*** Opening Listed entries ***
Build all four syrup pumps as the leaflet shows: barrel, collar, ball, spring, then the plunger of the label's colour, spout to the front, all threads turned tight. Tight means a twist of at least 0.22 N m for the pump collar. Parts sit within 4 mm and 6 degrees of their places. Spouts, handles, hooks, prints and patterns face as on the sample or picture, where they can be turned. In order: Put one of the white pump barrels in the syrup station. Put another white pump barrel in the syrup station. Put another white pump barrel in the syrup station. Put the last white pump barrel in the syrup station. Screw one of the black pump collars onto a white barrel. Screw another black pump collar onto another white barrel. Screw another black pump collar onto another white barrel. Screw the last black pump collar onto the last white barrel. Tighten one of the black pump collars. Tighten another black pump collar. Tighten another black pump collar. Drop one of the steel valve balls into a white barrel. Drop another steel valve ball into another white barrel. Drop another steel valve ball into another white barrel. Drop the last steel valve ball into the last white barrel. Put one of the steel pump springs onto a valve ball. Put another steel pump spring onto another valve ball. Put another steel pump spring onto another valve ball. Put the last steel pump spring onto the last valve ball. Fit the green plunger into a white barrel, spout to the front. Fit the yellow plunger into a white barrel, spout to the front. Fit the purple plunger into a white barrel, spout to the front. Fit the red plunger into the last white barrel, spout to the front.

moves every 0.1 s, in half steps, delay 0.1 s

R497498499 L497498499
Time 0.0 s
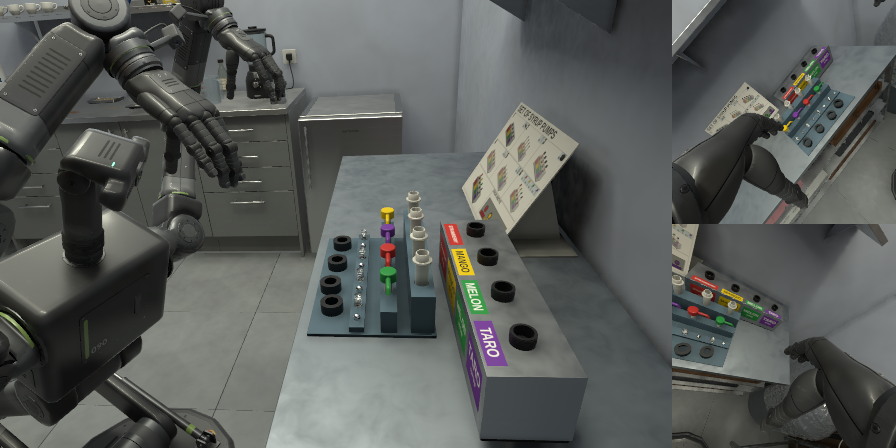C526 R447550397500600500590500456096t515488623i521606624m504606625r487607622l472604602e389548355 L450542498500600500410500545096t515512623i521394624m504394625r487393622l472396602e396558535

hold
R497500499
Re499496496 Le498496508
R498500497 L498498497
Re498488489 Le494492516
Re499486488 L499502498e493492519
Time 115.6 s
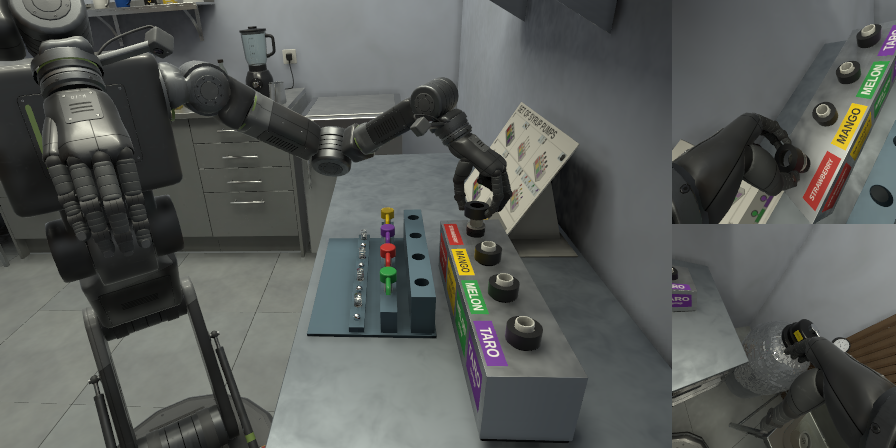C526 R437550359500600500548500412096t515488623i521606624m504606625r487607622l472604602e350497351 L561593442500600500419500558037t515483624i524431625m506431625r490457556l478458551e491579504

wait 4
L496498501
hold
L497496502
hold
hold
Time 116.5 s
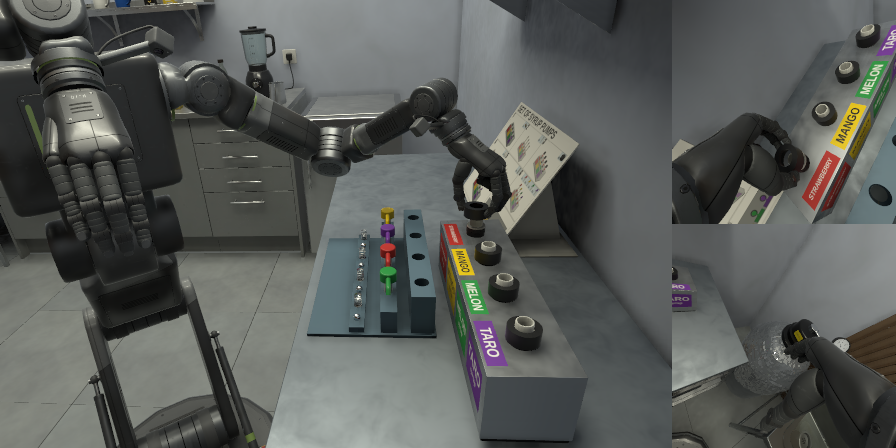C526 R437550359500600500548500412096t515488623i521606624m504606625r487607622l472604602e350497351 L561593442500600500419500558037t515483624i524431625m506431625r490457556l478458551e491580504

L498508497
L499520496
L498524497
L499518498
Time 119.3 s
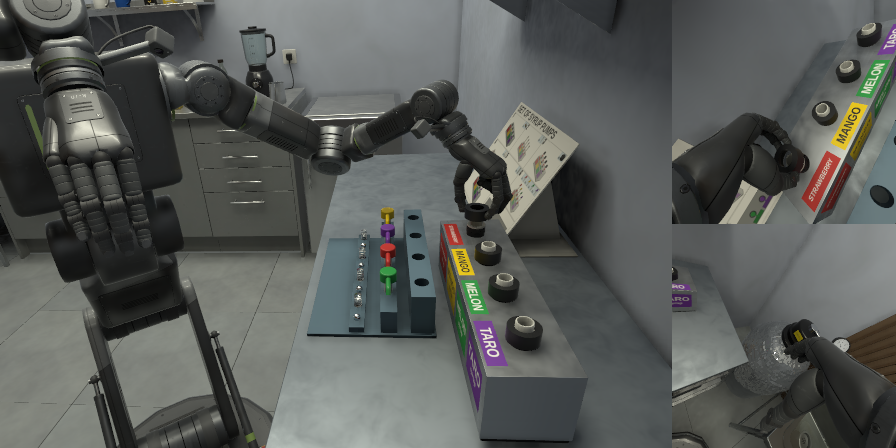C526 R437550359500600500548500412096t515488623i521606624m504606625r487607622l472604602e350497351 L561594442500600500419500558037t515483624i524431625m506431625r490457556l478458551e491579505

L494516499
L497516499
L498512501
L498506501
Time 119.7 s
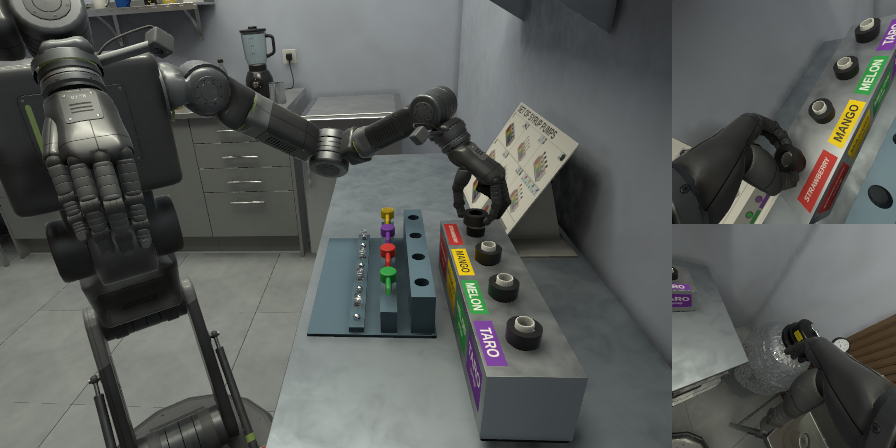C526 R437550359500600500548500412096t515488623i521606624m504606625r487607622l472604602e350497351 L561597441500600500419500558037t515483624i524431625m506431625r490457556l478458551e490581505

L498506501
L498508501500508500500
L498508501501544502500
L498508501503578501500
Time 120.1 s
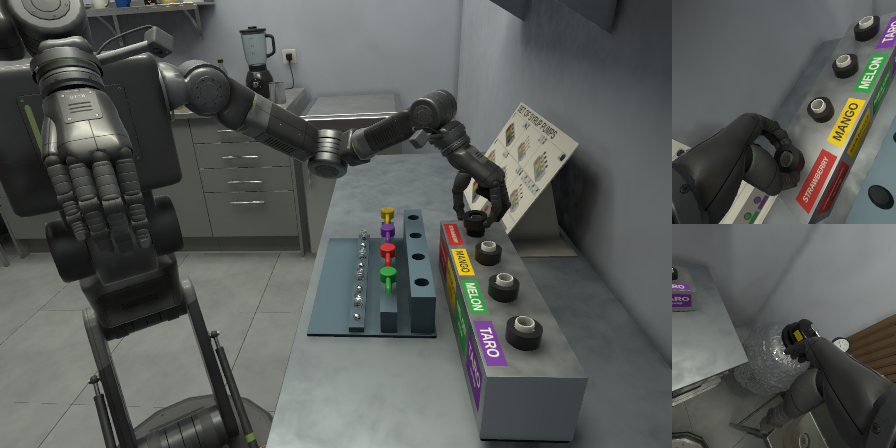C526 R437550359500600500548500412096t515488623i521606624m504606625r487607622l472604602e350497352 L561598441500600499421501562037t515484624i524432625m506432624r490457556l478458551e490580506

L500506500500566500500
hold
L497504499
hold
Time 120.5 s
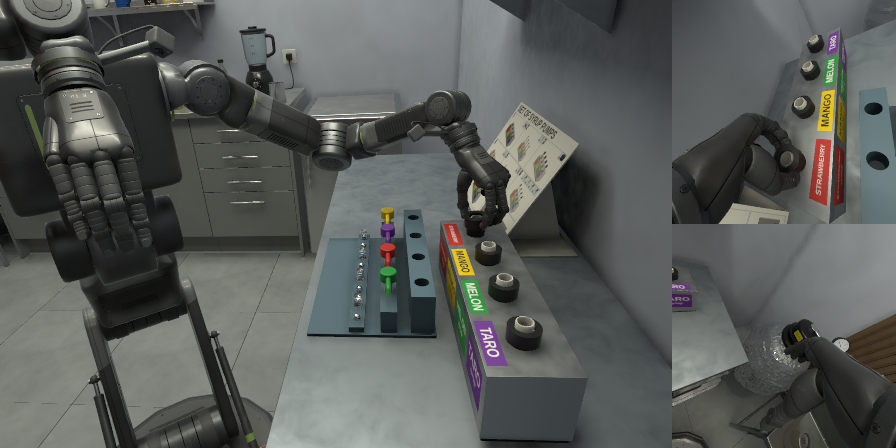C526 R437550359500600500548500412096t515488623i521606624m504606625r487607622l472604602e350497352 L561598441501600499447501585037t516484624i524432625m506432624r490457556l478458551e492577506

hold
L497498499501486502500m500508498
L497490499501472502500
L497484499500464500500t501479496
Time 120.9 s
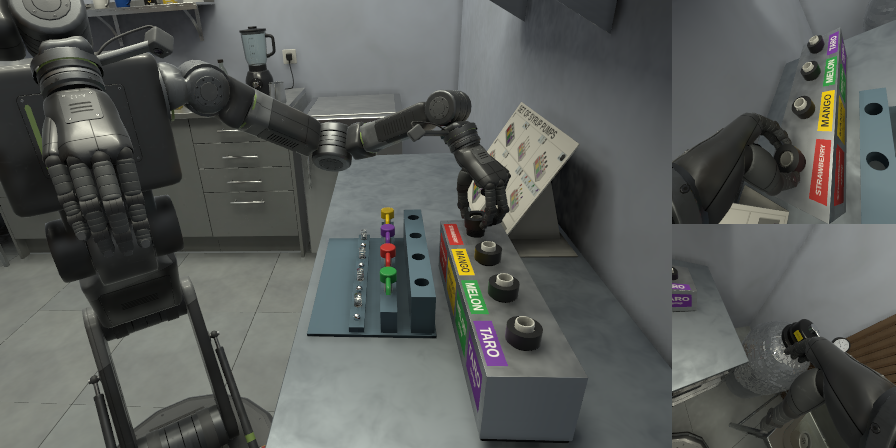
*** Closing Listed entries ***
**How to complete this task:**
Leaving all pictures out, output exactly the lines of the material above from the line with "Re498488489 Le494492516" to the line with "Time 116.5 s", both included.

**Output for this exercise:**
Re498488489 Le494492516
Re499486488 L499502498e493492519
Time 115.6 s
C526 R437550359500600500548500412096t515488623i521606624m504606625r487607622l472604602e350497351 L561593442500600500419500558037t515483624i524431625m506431625r490457556l478458551e491579504

wait 4
L496498501
hold
L497496502
hold
hold
Time 116.5 s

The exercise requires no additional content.